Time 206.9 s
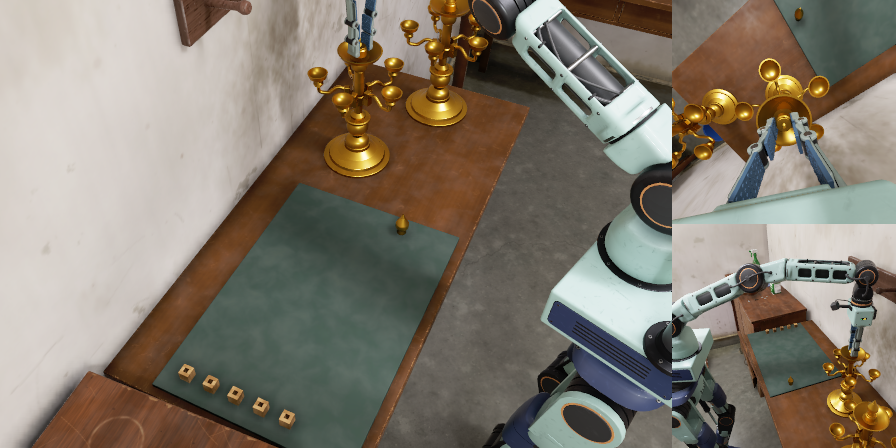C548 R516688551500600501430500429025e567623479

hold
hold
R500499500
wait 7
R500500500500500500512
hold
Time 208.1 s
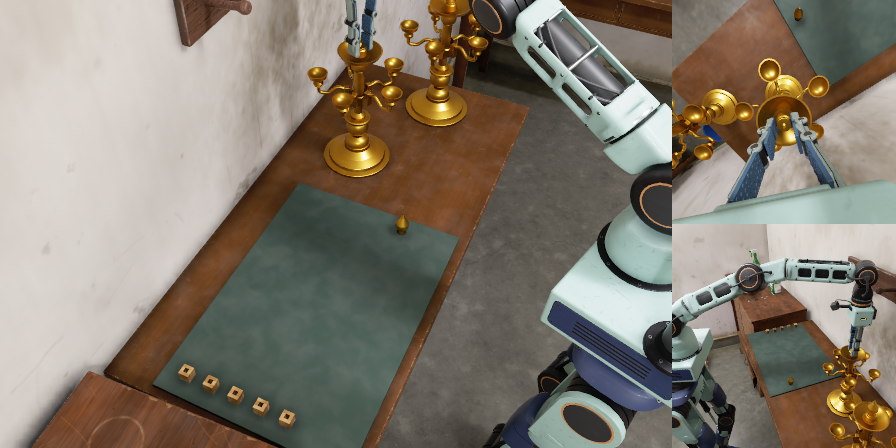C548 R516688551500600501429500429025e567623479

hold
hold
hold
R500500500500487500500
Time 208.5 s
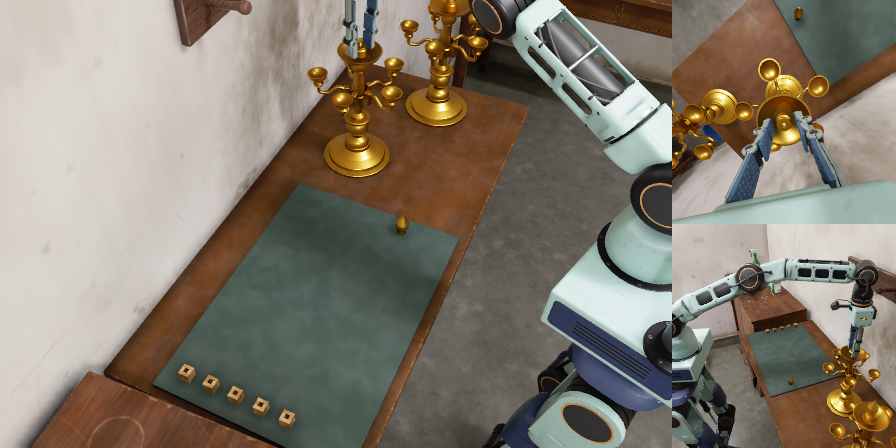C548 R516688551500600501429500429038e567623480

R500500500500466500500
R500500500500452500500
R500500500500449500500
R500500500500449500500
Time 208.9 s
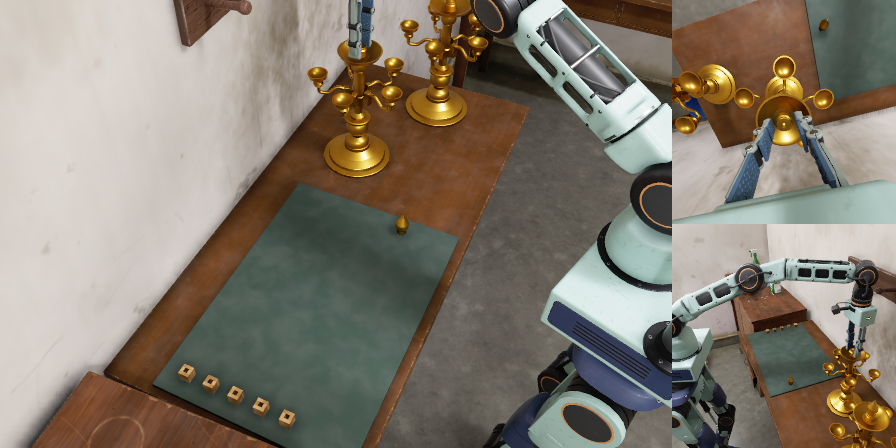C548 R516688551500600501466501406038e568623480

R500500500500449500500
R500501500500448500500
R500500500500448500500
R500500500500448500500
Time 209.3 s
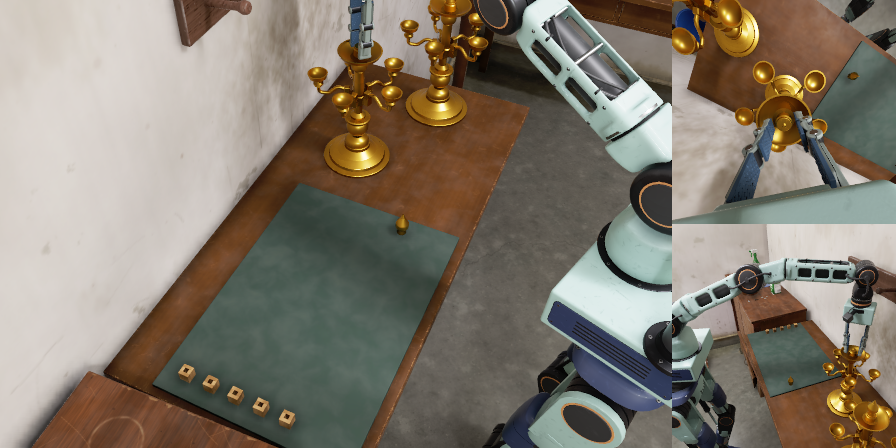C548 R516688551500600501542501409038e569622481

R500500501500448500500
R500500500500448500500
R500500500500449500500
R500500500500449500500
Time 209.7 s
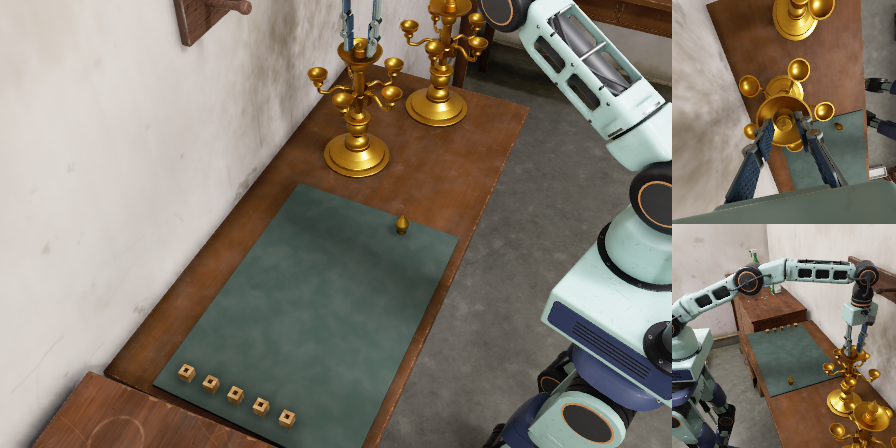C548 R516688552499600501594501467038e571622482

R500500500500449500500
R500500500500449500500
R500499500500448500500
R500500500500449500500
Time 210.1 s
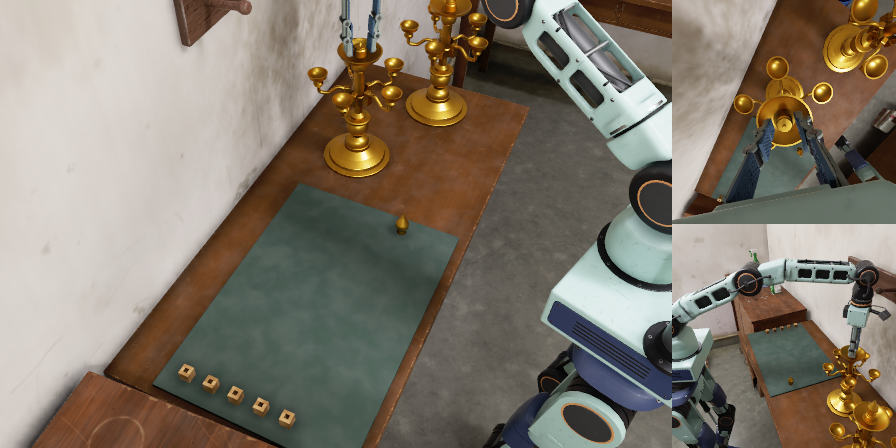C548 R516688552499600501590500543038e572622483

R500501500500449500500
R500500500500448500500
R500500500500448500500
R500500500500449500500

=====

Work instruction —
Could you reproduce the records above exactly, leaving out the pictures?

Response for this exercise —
Time 206.9 s
C548 R516688551500600501430500429025e567623479

hold
hold
R500499500
wait 7
R500500500500500500512
hold
Time 208.1 s
C548 R516688551500600501429500429025e567623479

hold
hold
hold
R500500500500487500500
Time 208.5 s
C548 R516688551500600501429500429038e567623480

R500500500500466500500
R500500500500452500500
R500500500500449500500
R500500500500449500500
Time 208.9 s
C548 R516688551500600501466501406038e568623480

R500500500500449500500
R500501500500448500500
R500500500500448500500
R500500500500448500500
Time 209.3 s
C548 R516688551500600501542501409038e569622481

R500500501500448500500
R500500500500448500500
R500500500500449500500
R500500500500449500500
Time 209.7 s
C548 R516688552499600501594501467038e571622482

R500500500500449500500
R500500500500449500500
R500499500500448500500
R500500500500449500500
Time 210.1 s
C548 R516688552499600501590500543038e572622483

R500501500500449500500
R500500500500448500500
R500500500500448500500
R500500500500449500500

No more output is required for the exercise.